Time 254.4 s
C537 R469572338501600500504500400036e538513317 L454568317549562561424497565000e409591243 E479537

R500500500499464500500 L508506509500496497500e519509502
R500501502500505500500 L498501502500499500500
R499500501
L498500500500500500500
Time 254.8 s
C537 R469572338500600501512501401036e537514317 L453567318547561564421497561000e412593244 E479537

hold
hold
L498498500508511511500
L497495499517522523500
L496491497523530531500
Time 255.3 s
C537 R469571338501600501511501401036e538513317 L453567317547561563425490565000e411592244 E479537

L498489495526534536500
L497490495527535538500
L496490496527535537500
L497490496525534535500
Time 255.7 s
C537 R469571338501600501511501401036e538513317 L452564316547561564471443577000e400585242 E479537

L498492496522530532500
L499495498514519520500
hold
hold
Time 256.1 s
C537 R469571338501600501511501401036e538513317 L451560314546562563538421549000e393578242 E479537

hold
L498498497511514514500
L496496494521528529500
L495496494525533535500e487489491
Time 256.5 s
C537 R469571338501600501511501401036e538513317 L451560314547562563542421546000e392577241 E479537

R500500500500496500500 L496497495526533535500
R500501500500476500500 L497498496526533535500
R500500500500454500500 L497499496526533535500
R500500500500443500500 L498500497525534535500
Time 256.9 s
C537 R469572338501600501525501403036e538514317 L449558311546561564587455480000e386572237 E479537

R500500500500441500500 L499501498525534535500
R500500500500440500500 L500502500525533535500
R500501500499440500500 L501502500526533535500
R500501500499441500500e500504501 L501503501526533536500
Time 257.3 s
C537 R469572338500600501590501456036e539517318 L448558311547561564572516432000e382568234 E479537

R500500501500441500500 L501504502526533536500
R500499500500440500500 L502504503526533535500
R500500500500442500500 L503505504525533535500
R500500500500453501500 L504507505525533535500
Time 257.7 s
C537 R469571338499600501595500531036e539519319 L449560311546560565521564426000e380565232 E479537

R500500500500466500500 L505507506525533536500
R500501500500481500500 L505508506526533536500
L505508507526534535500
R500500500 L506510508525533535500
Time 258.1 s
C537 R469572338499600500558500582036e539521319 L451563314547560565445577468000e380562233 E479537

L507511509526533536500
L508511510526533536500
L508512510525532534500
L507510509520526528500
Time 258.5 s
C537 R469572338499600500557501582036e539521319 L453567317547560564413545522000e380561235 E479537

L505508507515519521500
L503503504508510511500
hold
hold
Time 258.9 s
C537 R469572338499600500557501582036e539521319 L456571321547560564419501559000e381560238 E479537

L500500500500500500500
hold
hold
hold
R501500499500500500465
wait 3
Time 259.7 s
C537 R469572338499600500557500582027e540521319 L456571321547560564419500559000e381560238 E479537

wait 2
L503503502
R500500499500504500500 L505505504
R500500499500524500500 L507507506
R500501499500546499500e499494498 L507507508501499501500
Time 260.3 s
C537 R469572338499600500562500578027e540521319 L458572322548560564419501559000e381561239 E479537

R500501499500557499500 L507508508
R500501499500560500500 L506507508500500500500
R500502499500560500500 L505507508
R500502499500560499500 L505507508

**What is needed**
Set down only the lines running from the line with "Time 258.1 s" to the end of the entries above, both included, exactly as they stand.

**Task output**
Time 258.1 s
C537 R469572338499600500558500582036e539521319 L451563314547560565445577468000e380562233 E479537

L507511509526533536500
L508511510526533536500
L508512510525532534500
L507510509520526528500
Time 258.5 s
C537 R469572338499600500557501582036e539521319 L453567317547560564413545522000e380561235 E479537

L505508507515519521500
L503503504508510511500
hold
hold
Time 258.9 s
C537 R469572338499600500557501582036e539521319 L456571321547560564419501559000e381560238 E479537

L500500500500500500500
hold
hold
hold
R501500499500500500465
wait 3
Time 259.7 s
C537 R469572338499600500557500582027e540521319 L456571321547560564419500559000e381560238 E479537

wait 2
L503503502
R500500499500504500500 L505505504
R500500499500524500500 L507507506
R500501499500546499500e499494498 L507507508501499501500
Time 260.3 s
C537 R469572338499600500562500578027e540521319 L458572322548560564419501559000e381561239 E479537

R500501499500557499500 L507508508
R500501499500560500500 L506507508500500500500
R500502499500560500500 L505507508
R500502499500560499500 L505507508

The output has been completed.